Quantum Pendulum: Solving in Heisenberg Interp.

[jackdamiels]

Hy

I am trying to solve problem of quantum pendulum in region of unstable equilibrium.
I am doing it in Heiseberg interpretation of QM. The equation of motion that I am getting is
$$\dot{\dot{\theta}} = \omega^2\theta$$,
and the solution is in form of :

$$x (t) = A\cosh(\omega t) + B\sinh (\omega t)$$.

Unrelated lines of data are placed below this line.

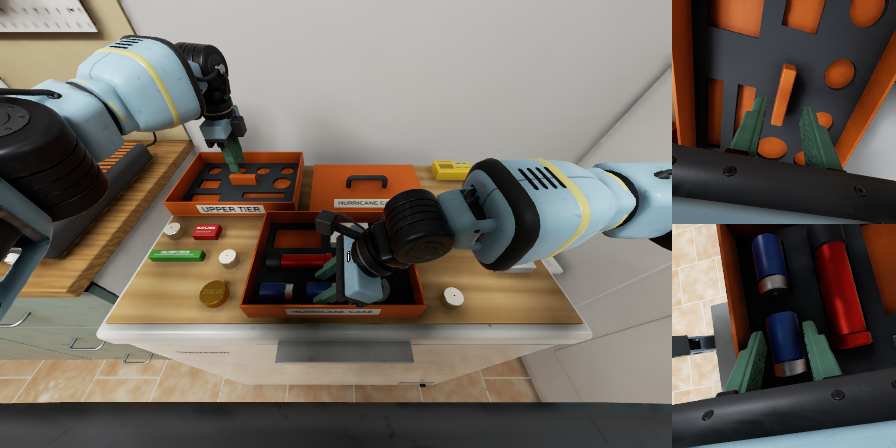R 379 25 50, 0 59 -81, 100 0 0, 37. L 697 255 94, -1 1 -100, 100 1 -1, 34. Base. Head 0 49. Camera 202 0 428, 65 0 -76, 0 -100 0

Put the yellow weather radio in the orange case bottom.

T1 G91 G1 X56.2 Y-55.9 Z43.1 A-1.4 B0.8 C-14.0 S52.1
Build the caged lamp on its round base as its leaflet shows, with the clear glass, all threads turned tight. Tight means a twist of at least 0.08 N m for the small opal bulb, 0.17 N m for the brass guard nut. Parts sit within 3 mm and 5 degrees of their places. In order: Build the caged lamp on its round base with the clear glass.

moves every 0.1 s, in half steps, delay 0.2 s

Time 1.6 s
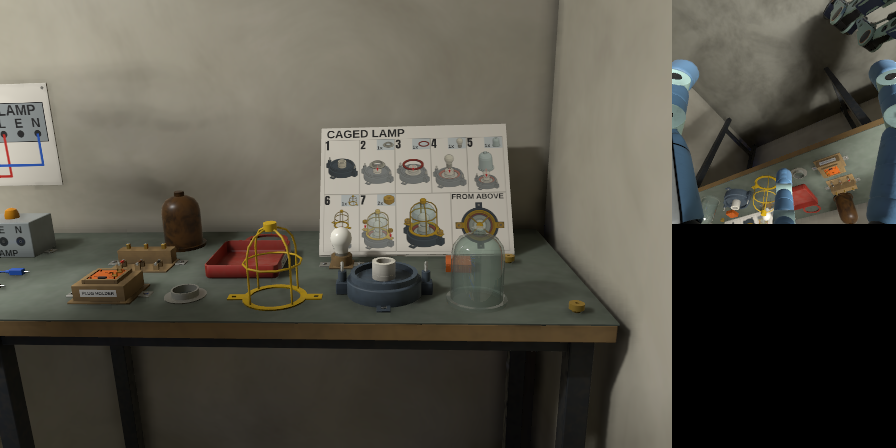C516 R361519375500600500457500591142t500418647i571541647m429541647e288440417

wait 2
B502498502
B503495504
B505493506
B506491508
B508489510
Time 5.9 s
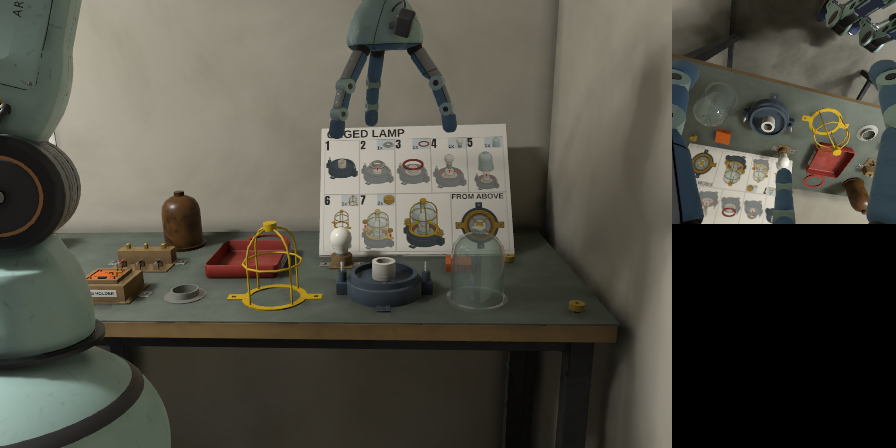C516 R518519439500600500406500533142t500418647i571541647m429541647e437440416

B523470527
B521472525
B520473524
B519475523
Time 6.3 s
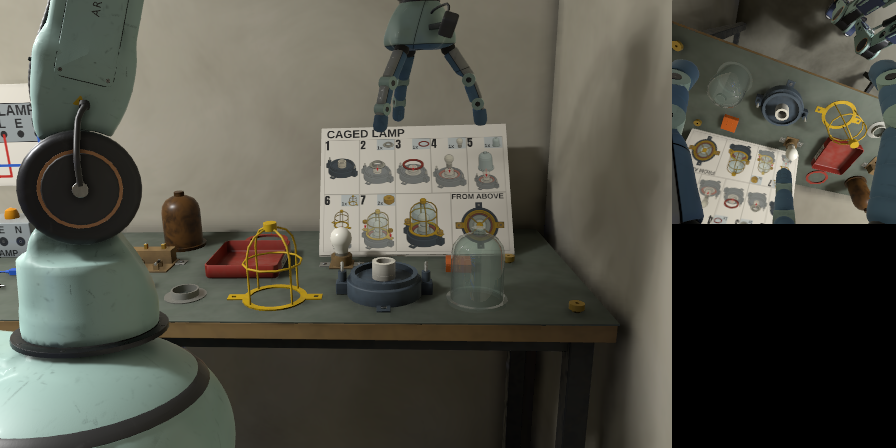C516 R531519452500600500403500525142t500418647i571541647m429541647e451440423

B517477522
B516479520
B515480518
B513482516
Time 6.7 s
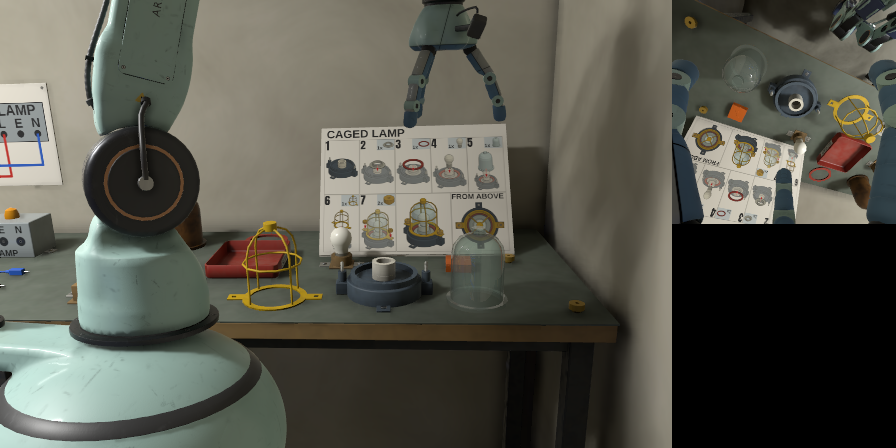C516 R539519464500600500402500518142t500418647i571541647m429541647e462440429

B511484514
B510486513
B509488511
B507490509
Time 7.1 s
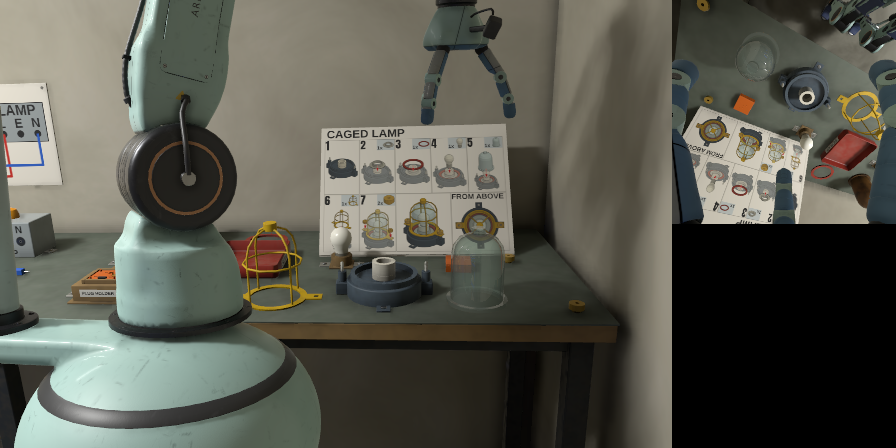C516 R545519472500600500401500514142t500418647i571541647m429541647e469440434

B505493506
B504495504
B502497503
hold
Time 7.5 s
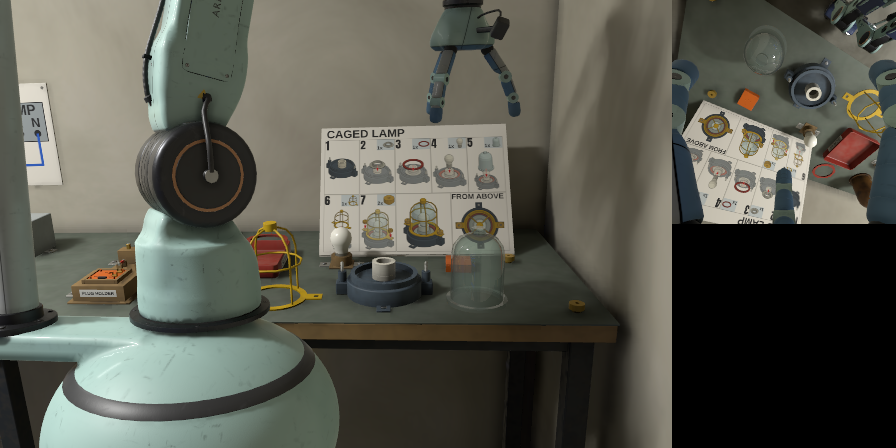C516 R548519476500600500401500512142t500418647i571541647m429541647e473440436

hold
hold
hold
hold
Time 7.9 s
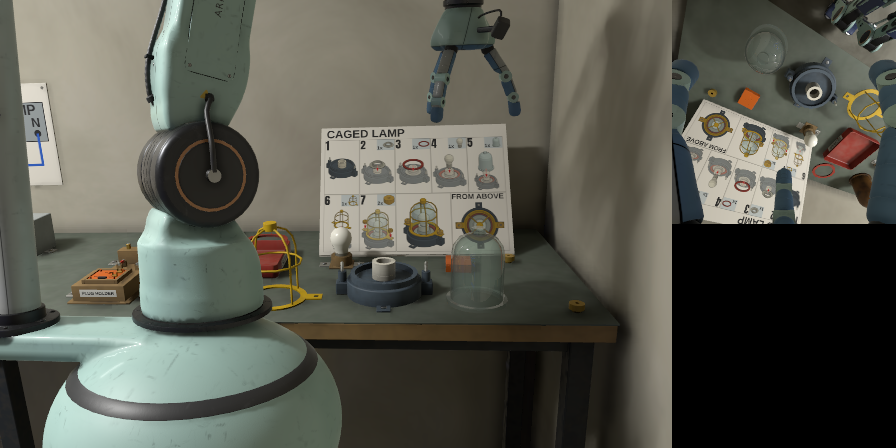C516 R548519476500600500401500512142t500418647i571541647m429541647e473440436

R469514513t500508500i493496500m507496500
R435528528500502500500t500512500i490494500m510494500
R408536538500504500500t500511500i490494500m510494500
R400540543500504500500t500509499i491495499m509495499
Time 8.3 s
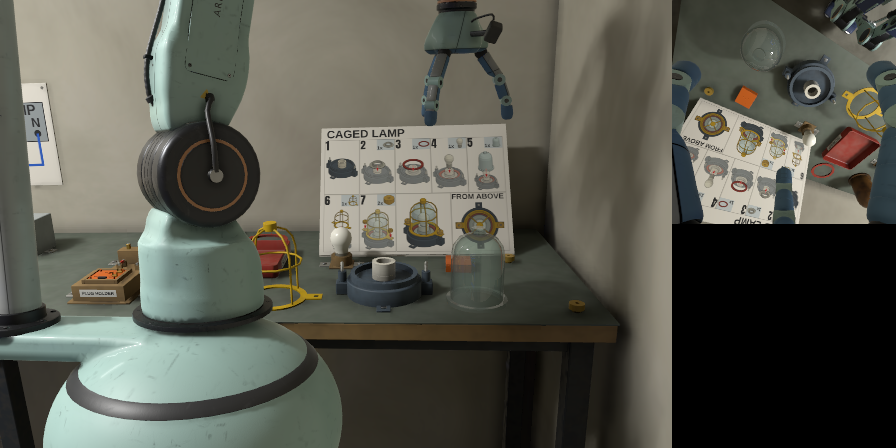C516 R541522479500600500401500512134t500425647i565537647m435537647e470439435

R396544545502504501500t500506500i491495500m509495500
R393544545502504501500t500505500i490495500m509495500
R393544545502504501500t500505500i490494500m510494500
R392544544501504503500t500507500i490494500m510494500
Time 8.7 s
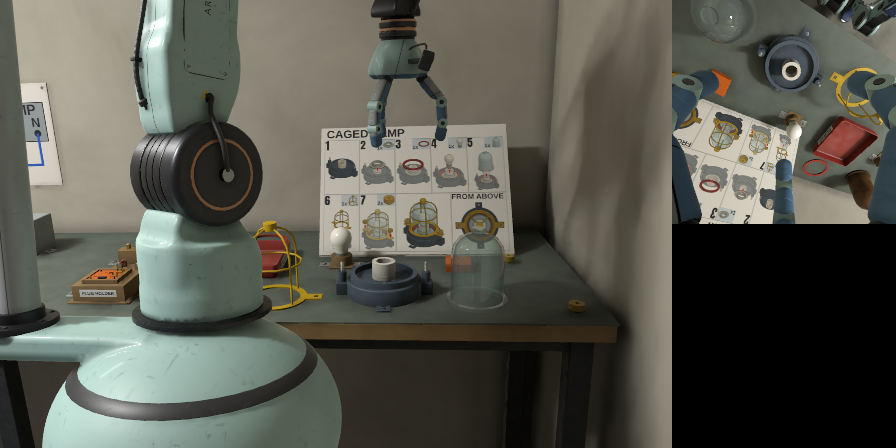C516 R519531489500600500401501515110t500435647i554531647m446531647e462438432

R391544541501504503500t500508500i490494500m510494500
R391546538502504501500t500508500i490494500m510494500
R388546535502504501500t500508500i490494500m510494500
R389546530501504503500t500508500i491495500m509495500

With some starting connditions I can get A i B, that is simple. But problem arose when I am computing standard deviations od for example
$$(\delta x )^2 = <(x - <x>)^2 >$$
I am getting imaginary numbers, and time dependence. Time dependence is OK, because it is Heisenberg picture, but whay imagenery part in this standard deviations. State is :
$$1/{\sqrt{\sigma{sqrt{2\pi}e^{ip_0 x}e^{-\frac{(x-x_0)^2}{4\sigma^2}$$.

Homework Statement

Homework Equations

The Attempt at a Solution

 

[member 553083]

The equation of motion for a quantum pendulum in the region of unstable equilibrium is given by \dot{\dot{\theta}} = \omega^2\theta ,where $\omega$ is the angular frequency.The solution to this equation can be written as x(t) = A\cosh(\omega t) + B\sinh (\omega t) .Using some initial conditions, one can determine the constants A and B.To compute the standard deviation of the position, one needs to compute the expectation value of $(x - <x>)^2$. This will give an expression that contains both real and imaginary parts. The imaginary part is due to the fact that the solution for $x(t)$ contains complex numbers, which means that the expectation value of $(x-<x>)^2$ will also contain complex numbers. The time dependence is expected, since we are working in the Heisenberg picture, where all operators evolve with time.The state of the system can be written as \frac{1}{\sqrt{\sigma\sqrt{2\pi}}e^{ip_0x}e^{-\frac{(x-x_0)^2}{4\sigma^2}}.